Others can also benefit from a well-architected multicloud environment. Security professionals can more easily apply consistent security policies over multiple cloud platforms by relying on multicloud control planes, and financial operations professionals can correlate resource allocation and spending on cloud architecture with the responsible business units. With tools that accommodate the needs of the different roles in an enterprise, cloud complexity can be transformed into cloud coherency.
Planning Your Multicloud Software Ecosystem
Achieving cloud coherency requires a software stack that is feature-rich and actively developed, ensuring that newer functionality in cloud platforms can be employed in a timely manner. For example, VMware Aria provides up-to-date support for bridging cloud platforms and on-premises infrastructure, with assistance for computing, network, security functionality and storage, as well as cost management and performance optimization features through CloudHealth.
In addition, VMware Aria integrates workload observability features, including a “near real-time” map of cloud assets and the applications running inside those assets. This is particularly beneficial to organizations auditing IT assets inherited through acquisitions, though equally useful to traverse shadow IT activities. VMware Aria Business Insights, similarly, is an AI- and machine learning-guided event-correlation service that highlights significant events that could result in service degradation or outages, informing troubleshooters of problems as they develop.
In comparison, open-source software provides functionality for computing, network management and storage, but aspects such as cost management, performance optimization and security policy compliance are generally commercial value-added options.

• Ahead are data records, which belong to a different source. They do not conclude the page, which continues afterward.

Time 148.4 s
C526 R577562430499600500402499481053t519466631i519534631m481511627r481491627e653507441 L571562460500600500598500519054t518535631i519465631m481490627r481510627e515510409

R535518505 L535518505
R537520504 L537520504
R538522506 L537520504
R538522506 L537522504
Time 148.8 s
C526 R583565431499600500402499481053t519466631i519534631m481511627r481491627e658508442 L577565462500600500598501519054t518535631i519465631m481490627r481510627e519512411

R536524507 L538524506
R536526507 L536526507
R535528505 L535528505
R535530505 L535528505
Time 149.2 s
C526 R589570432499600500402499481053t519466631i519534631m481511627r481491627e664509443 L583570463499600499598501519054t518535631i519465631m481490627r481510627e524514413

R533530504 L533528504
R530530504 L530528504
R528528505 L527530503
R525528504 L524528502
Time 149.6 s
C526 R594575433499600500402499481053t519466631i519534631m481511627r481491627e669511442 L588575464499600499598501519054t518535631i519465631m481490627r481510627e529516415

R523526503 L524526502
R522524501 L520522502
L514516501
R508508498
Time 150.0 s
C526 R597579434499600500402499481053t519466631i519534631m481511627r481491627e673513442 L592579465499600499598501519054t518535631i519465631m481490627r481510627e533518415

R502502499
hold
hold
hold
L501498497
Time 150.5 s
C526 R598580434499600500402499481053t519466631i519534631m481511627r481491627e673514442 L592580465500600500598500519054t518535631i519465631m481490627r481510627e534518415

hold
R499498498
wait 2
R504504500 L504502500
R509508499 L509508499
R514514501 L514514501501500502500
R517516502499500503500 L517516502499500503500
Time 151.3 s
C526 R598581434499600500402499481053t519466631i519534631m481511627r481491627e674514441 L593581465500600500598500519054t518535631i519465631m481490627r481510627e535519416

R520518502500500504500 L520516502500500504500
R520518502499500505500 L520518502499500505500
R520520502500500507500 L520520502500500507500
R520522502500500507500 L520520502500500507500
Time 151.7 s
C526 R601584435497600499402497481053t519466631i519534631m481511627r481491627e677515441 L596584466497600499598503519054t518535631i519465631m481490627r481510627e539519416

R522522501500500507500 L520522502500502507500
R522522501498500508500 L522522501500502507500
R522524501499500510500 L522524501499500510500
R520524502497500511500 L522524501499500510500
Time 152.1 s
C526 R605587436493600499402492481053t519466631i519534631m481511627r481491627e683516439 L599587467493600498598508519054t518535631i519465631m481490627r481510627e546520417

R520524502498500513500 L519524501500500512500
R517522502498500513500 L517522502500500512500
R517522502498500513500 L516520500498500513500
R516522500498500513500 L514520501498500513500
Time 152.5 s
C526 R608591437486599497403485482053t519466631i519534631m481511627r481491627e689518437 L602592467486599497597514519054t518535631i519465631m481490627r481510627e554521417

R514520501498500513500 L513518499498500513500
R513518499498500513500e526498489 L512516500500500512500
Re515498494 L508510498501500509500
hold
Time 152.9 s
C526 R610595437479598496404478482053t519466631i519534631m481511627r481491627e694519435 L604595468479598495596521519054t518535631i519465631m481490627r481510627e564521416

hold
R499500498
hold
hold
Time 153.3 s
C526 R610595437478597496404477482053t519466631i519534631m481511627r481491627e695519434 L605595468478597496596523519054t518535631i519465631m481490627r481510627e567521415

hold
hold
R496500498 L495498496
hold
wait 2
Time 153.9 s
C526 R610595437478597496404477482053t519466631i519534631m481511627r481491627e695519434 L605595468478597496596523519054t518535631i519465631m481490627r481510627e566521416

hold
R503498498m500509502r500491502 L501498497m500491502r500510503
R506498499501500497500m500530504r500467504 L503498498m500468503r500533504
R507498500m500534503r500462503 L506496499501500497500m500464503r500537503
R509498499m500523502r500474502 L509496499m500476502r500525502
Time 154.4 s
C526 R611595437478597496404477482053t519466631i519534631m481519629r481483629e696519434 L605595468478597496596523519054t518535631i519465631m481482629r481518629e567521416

OpenStack services provide many of the elements needed in principle, although work on API compatibility has slowed in recent years. Support for AWS Elastic Compute Cloud remains relatively current, but connectors for Google Compute Engine and the multiservice OpenStack Omni have not received commits in several years. Other functionality can be supplied with an assemblage of open-source software, such as a stack of Elasticsearch, Logstash and Kibana, commonly used for observability.
Terraform, an infrastructure-as-code tool, has also made inroads among enterprises for virtual infrastructure management. HashiCorp sells Terraform Enterprise as a value-added product over the top of the open-source version, but third-party terraform automation and collaboration software including Scalr, env0 and Spacelift are also available.
Getting Ahead in the Cloud, Without Getting Ahead of Yourself
The time dedicated to platform and infrastructure engineering versus the time spent on the products or services sold a company is ultimately a balance of priorities for the individual roles in an organization. There is complexity inherent in relying on an assemblage of open-source, internally developed and commercial software to manage multiple clouds, and additional costs of paid support and infrastructure power an orchestration layer for your multicloud estate.
In environments without existing cloud systems, this endeavour would be easier to undertake — thoughtfully building a new model is easier than gluing together existing disparate systems into a unified operating model. That said, these environments are few and far between, making integrated solutions such as VMware Aria an attractive choice for organizations seeking a turnkey solution for managing IT assets for multiple clouds.